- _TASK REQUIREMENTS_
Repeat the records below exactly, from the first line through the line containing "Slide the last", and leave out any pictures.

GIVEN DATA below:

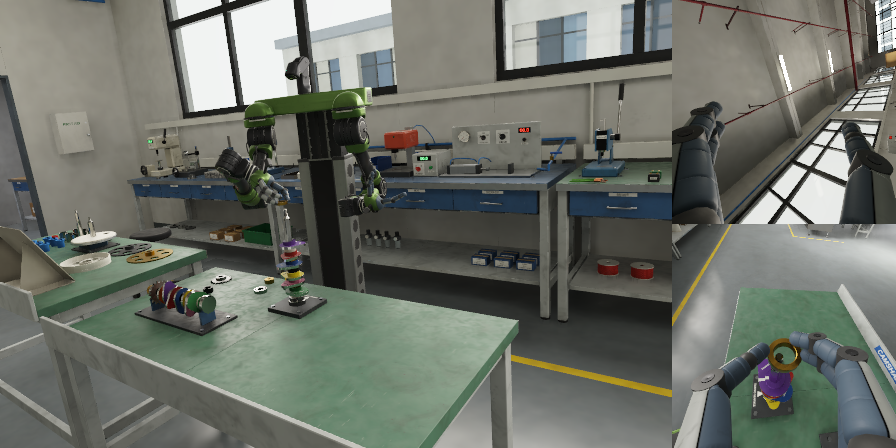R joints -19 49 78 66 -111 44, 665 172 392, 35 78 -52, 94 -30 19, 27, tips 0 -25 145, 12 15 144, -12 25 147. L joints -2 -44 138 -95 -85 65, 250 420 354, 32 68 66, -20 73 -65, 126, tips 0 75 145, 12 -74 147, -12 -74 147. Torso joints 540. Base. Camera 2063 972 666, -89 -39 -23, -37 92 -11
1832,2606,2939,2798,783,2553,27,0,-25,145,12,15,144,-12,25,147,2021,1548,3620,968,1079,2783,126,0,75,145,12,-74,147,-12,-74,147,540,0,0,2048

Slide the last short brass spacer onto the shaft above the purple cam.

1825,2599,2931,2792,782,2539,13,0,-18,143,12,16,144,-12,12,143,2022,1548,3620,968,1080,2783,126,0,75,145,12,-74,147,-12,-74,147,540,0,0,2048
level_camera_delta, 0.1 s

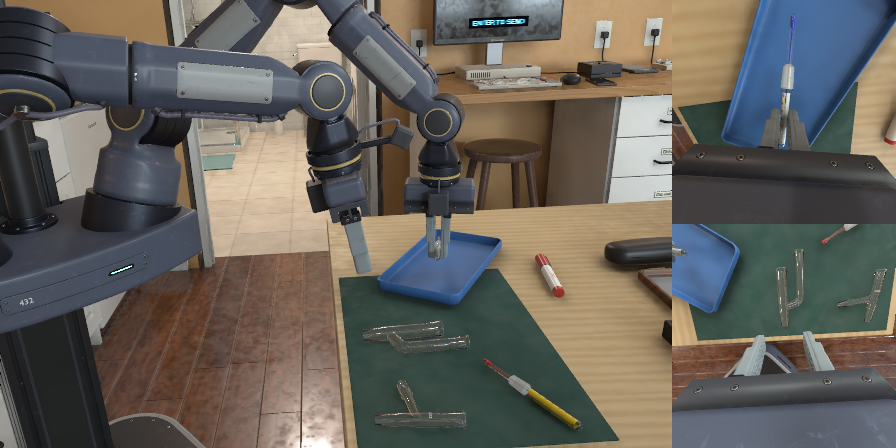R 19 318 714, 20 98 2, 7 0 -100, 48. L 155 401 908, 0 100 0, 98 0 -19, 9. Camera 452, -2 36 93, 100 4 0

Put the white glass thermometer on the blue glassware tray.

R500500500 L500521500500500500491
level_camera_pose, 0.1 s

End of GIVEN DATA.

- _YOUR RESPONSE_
R joints -19 49 78 66 -111 44, 665 172 392, 35 78 -52, 94 -30 19, 27, tips 0 -25 145, 12 15 144, -12 25 147. L joints -2 -44 138 -95 -85 65, 250 420 354, 32 68 66, -20 73 -65, 126, tips 0 75 145, 12 -74 147, -12 -74 147. Torso joints 540. Base. Camera 2063 972 666, -89 -39 -23, -37 92 -11
1832,2606,2939,2798,783,2553,27,0,-25,145,12,15,144,-12,25,147,2021,1548,3620,968,1079,2783,126,0,75,145,12,-74,147,-12,-74,147,540,0,0,2048

Slide the last short brass spacer onto the shaft above the purple cam.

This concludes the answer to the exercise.